Lecture by Manray Hsu, Independent curator and art critic based in Taipei.
https://vimeo.com/200538095
The contemporary art biennial is a global phenomenon. As part of cultural apparatus of modernity, the art biennial, like international expos, tends to be future-oriented, often with an optimistic, or even utopian tone. Just as modern utopian promises have been constantly broken, biennials (again, like expos) rarely if not never live up to what they propose to show on the exhibition level, let alone the social changes promised. Hence the so-called “biennial bashing,” prevalent in art circles around the world. Nowadays, you are not an art professional if you don’t know how to slam biennials. You need to know the skills, metaphors and rhetorics of assaulting biennials, even if you may only have visited one or two biennials, in Venice or Kassel plus the one in your own home town.

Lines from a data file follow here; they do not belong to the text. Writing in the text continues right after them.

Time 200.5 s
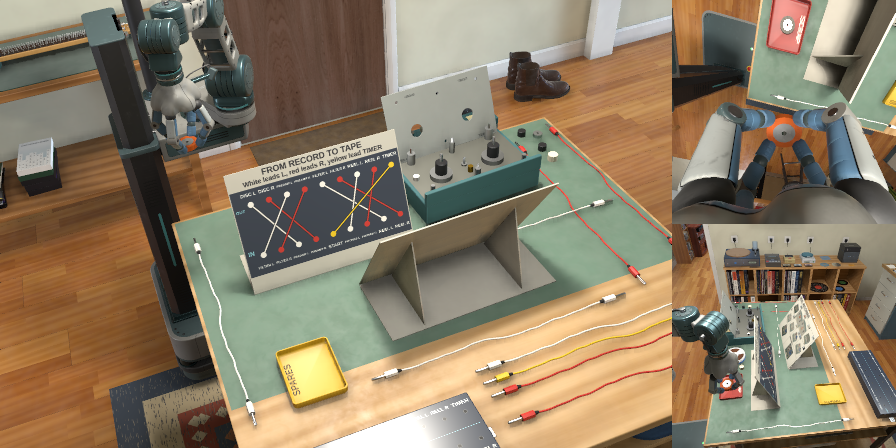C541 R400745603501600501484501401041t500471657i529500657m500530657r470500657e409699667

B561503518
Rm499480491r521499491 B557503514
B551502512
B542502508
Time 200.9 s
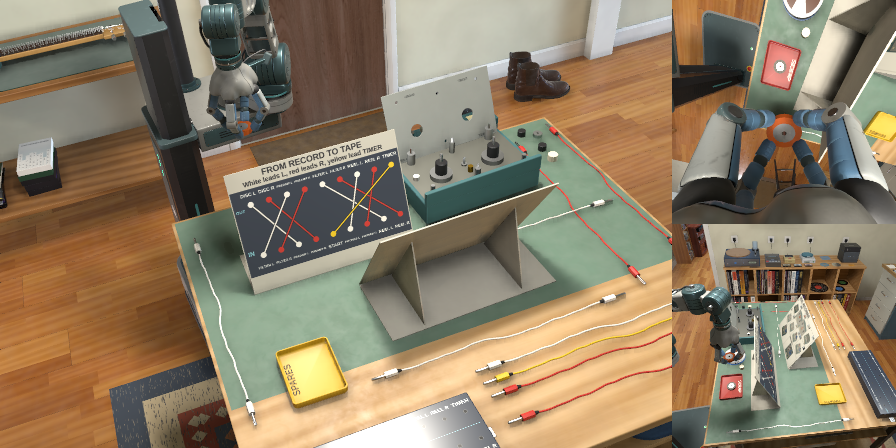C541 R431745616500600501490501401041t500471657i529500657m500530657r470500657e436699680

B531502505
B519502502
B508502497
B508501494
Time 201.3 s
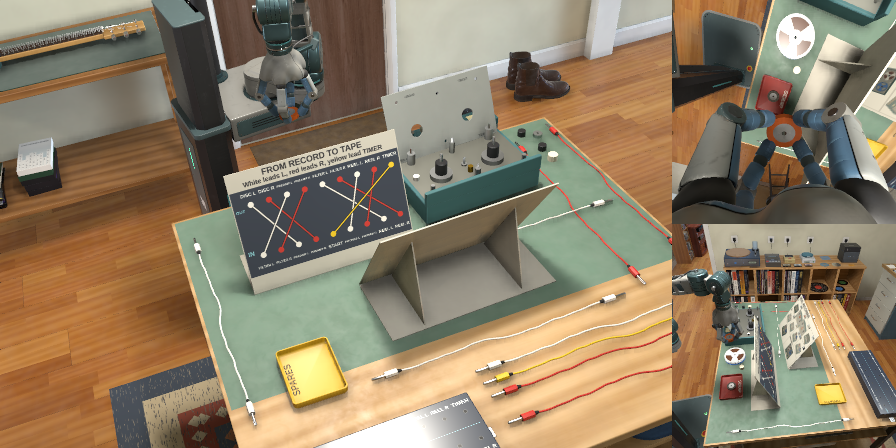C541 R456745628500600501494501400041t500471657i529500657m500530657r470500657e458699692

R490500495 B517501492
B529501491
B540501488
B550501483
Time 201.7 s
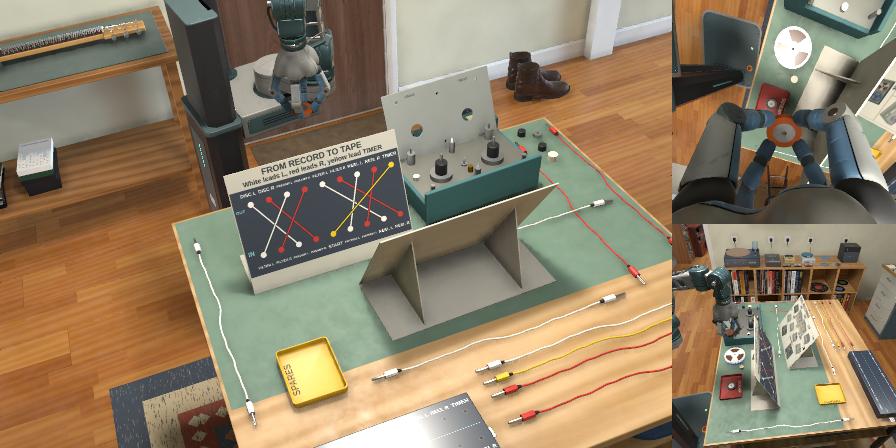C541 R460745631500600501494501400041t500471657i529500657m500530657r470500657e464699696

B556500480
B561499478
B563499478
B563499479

However, biennials are typically very different from each other. On top of their heterogeneity, each edition of one biennial can be as distinct as other editions. Without a broad research on biennials around the globe, it is intellectually irresponsible to criticize them as a big lump of same-same events.
My talk focuses on the Taipei Biennial from its first manisfestation in 1996 to the current, 2016 edition. I will discuss in outline each edition’s professed agenda, its relevance to time, to local and broader contexts, as well as its formal characteristics as an exhibition. Comparisons with other biennials are necessary, even though I will not list all the some forty biennials I have visited over the last years.